Perguntas frequentes

Sol em Peixes, Lua em Virgem e Ascendente em Escorpião é intenso?
Bastante, e de um jeito silencioso. O Sol e a Lua se olham de 180 graus de distância, um se dissolvendo e a outra conferindo. O Ascendente em Escorpião faz trígono de 120 graus com o Sol e sextil de 60 graus com a Lua, ou seja, coopera com os dois e ainda aprofunda os dois. Sai daí alguém discreto, de percepção afiada, quase impossível de enganar, e que demonstra uma fração pequena do que sente.
Por que eu percebo coisas que os outros não percebem?

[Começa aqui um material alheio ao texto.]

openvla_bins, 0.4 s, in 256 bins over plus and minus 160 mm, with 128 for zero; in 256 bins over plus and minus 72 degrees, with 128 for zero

Porque o seu mapa junta dois sistemas de leitura diferentes e uma porta que não descarta nenhum dos dois. O seu Sol capta o clima e a intenção antes de qualquer palavra. A sua Lua repara no detalhe concreto e na incoerência entre duas versões. E a sua porta parte do princípio de que sempre existe algo embaixo. Junte os três e você tem um leitor de gente acima da média, com a ressalva de que percepção afiada não dispensa checagem.
Este mapa consegue confiar de novo?
Consegue, e o processo é lento e específico. Não adianta pedir desculpa, porque a sua Lua não aceita palavra como prova, e não adianta apelar para o afeto, porque o afeto nunca foi o problema. O que reconstrói confiança aqui é comportamento repetido ao longo do tempo, em coisas pequenas e verificáveis. É exigente e é justo, desde que você diga em voz alta que essa é a régua, em vez de deixar a pessoa adivinhar.